Machine Learning – Linear vs. Nonlinear Algorithms

cartlogisticmachine learningneural networksregression

Three linear machine learning algorithms: Linear Regression, Logistic Regression and Linear Discriminant Analysis.

Five nonlinear algorithms: Classification and Regression Trees, Naive Bayes, K-Nearest Neighbors, Learning Vector Quantization and Support Vector Machines.

Can someone please explain for each of these algorithms specifically why are they linear or nonlinear?

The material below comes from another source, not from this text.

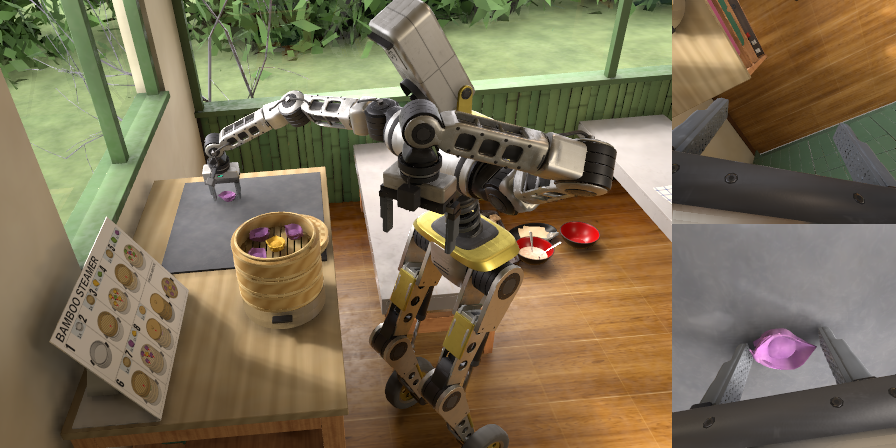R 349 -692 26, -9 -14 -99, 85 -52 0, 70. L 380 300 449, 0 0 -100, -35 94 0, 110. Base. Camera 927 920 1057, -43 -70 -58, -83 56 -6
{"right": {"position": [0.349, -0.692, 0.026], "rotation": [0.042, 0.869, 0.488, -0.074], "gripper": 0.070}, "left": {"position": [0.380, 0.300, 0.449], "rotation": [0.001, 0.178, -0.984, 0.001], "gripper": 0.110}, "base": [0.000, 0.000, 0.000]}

Also what would a neural network be and why?

Best Answer

To start, you are mixing classification and regression here, which complicates the answer a bit, but here is the extremely short version: For classification, the model is linear if you can plot all the n features in n-dimensional space, and there is a (n-1) dimensional "line" (or plane, or hyperplane), that separates (or mostly separates) different classes. So e.g., plot height and weight on x and y, and draw a straight line where most men are on one side and most women are on the other.

In regression, a linear model means that if you plotted all the features PLUS the outcome (numeric) variable, there is a line (or hyperplane) that roughly estimates the outcome. Think the standard line-of-best fit picture, e.g., predicting weight from height.

All other models are "non linear". This has two flavors. First, you have the same basic construct, but where the "line" doesn't have to be straight. In trees, the discriminating line is a stair-step shape. E.g., If you are over 6ft and over 250lb, there is a 90-whatever percent chance you are male... Neural nets and several other algos are similar, but with potentially very complex/curvy boundaries or "lines of best fit".

The second flavor of non linear models are non-parametric. K-nearest-neighbors is an example of this. It doesn't look for a discriminating line/curve at all, and instead just looks around at the classes of its nearest neighbors.

Hope that helps!